Categorie: Attualità

Università: in Italia disuguaglianze sociali e pochi investimenti

L’Italia presenta un grande ritardo nell’istruzione universitaria, che non valorizza la conoscenza e che penalizza significativamente chi proviene da contesti socio-economici meno favorevoli.
E’ quanto emerge dal XVII Rapporto Almalaurea 2015 su Profilo e Condizione Occupazionale dei laureati”, presentato Giovedì 28 maggio all’all’Università degli Studi di Milano Bicocca nell’ambito del Convegno
“I laureati tra (im)mobilità sociale e mobilità territoriale”.
Sono molti i punti cruciali che denotano una difficoltà congenita dello Stato italiano nell’ambito dell’istruzione ed una conseguente sofferenza a livello occupazionale.
A cominciare dal basso numero di immatricolati e laureati, che si somma ad una grande mobilità di studenti dal Sud al Centro-Nord italia.
Questo fenomeno è legato ad un sistema di redistribuzione delle risorse che favorisce alcuni Atenei a discapito di altri.
Le risorse dovrebbero essere allocate seguendo alcuni criteri;
Qualsiasi azione finalizzata a valutare e premiare gli atenei, deve considerare il ritardo nei livelli di scolarizzazione delle famiglie e di apprendimento dei giovani, che è differenziato sui territori.
Il contatto tra Università e mondo del lavoro è un’altra questione spinosa emersa dall’indagine. Valutando la performance occupazionale dei laureati, AlmaLaurea rileva le difficoltà riscontrate dai neolaureati nella fase di inserimento nel mercato del lavoro, a cui si accompagna tuttora un ridotto assorbimento di lavoratori ad alta qualificazione da parte del sistema produttivo e fenomeni di brain drain crescenti all’aumentare del livello di istruzione.
Il fenomeno è spiegato dalla parallela situazione culturale della classe manageriale e dirigente italiana, troppo legata ai contesti informali di selezione del personale e al modello di “impresa familiare” che persiste come formula aziendale più utilizzata.
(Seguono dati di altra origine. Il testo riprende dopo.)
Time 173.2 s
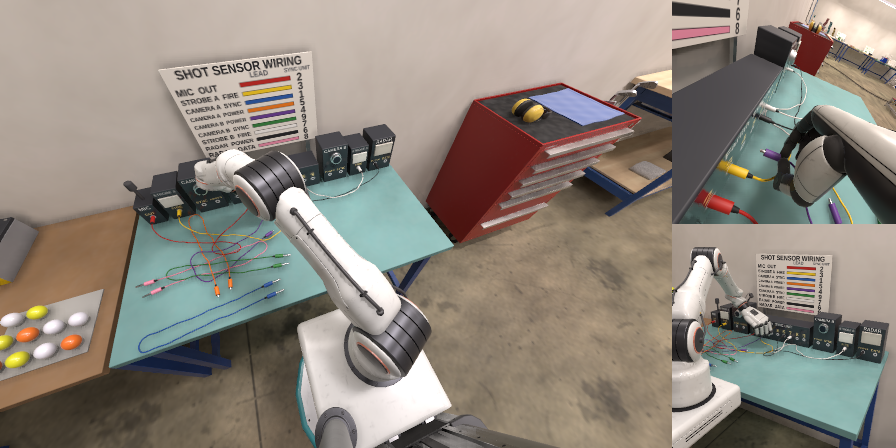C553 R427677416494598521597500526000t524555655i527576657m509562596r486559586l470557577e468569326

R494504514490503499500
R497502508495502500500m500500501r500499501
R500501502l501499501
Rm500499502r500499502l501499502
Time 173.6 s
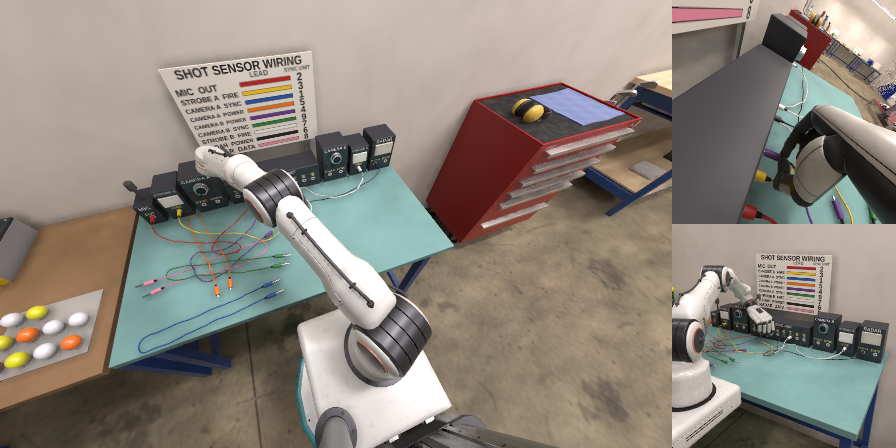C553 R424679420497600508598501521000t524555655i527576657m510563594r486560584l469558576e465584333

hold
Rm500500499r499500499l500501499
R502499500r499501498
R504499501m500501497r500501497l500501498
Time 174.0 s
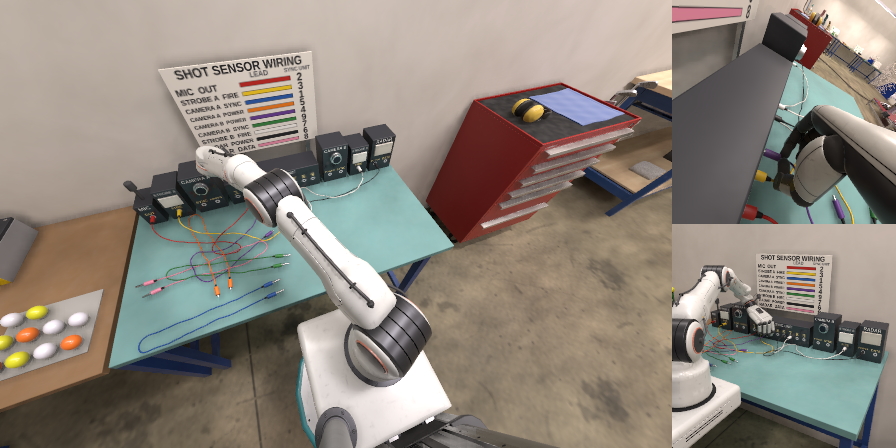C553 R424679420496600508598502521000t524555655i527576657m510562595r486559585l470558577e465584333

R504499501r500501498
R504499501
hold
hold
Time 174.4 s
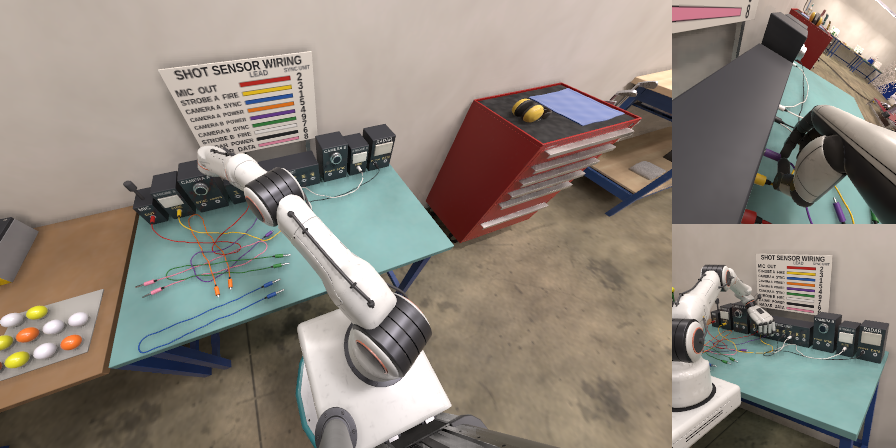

In questo modo, si ostacola la crescita delle risorse scolarizzate e professionali.
Se gli esiti occupazionali ad un anno dalla laurea (sia triennale che specialistica e a ciclo unico) sono leggermente migliori rispetto al resto, la tenuta del lavoro negli anni resta un punto negativo che fa crescere i dati sulla disoccupazione e favorisce la mobilità delle risorse o verso il Centro-Nord italiano o verso l’estero (7%).
Gli investimenti per l’istruzione rappresentano forse il nodo cruciale della questione, che se rapportati agli altri paesi OCSE evidenziano delle grosse lacune.
Infatti il costo per un laureato italiano è circa la metà di altri Paesi europei come Francia, Germania, Spagna e Svezia e una percentuale ancora bassissima, appena il 22%, di giovani laureati tra i 25 e i 34 anni.
Questa politica porta a squilibri e disparità molto forti anche nell’ingresso lavorativo: anche se la laurea rimane uno strumento utile per trovare lavoro rispetto ai diplomati, è evidente che i laureati provenienti da contesti familiari e sociali svantaggiati hanno più difficoltà di inserimento, retribuzioni molto più basse e sono esposti a lavoro precario e irregolare, entrambi in crescita.
A testimonianza di ciò, si rileva che la zona del Paese in cui si è studiato pesa molto di più sulle possibilità occupazionali della regolarità negli studi e che la famiglia di origine determina ancora fortemente il successo formativo e lavorativo. Ciò vuol significare che è molto probabile che lo studente, dopo essersi laureato in una zona più favorevole dal punto di vista dell’Istruzione, quasi 8 volte su 10 trova lavoro nella stessa zona, aumentando in solo colpo, non solo il divario di scolarizzazione tra il suo territorio d’origine e quello dove va a studiare, ma anche la polarizzazione della forza lavoro professionale, che si stanzierà sempre negli stessi territori, gli stessi dove ci sono gli Atenei più “meritevoli”. Un circolo vizioso dal quale è necessario uscire se si vuole ripartire.